One month into your break and you feel like a simpering wreck.
You miss him like crazy – not that you’d tell him like that, of course. He’s your closest friend, and the two of you have been through so much together in the past two years. You aren’t about to ruin it by confessing that you’re hopelessly in love with him.
—
Sebastian is not moping.
And even if he was, why shouldn’t he mope? He’s alone, it’s swelteringly hot in the hamlet and he hasn’t seen his best friend in a week.
He’s bored, and when Sebastian gets bored, he gets creative.
Really, it’s almost too easy to summon you to Feldcroft.
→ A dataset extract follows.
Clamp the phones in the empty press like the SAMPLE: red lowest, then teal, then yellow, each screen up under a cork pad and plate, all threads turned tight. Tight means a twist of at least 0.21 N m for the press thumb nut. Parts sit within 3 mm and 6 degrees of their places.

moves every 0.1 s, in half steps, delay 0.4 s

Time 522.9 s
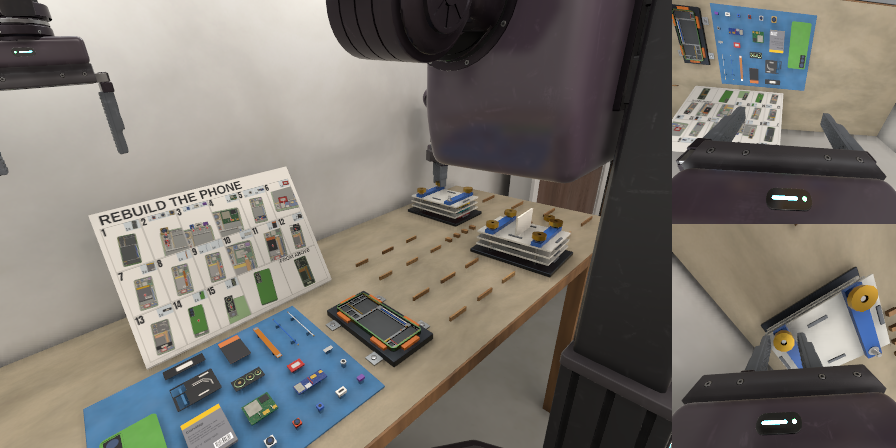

All it took was a quick trip to see the owl post stand and another superfluous order for some potions (with a little bit of Liquid Luck thrown in on a whim), and he knew you’d arrive by the time the heat broke.
He conveniently manages to be tending to his small garden when you touch down beside the Sallow home, his sleeves rolled up past his elbows while he pats some dirt around a sprig of fluxweed.
“Sallow?” You call out teasingly. “I have an order here for Sebastian Sallow?”
“Must be a lazy bloke, ordering all those Wiggenwelds instead of making them himself,” he answers, sitting back on his heels and wiping some sweat away from his brow with the back of his wrist. “Or perhaps just daft.”
“I happen to know that you can make a perfectly good batch of Wiggenweld yourself,” you point out.
Sebastian watches distractedly while you untie your hair, shaking it loose as it falls down to your shoulders.
“W-well, yours is better,” he insists. “Always has been, even Sharp said so.”
“It’s even better now,” you say proudly, pulling one of the bottles out of your bag to hand to him. “...You’re not actually hurt, are you?”
“No, just bored,” he admits. “I wanted to see you.”
If Ominis were here, he’d likely pick up on how those words make your heart race a little faster, but mercifully, Sebastian does not.
“Here I am,” you say. “And I’m all yours for the day, Mister Pippin gave me the rest of the day off.”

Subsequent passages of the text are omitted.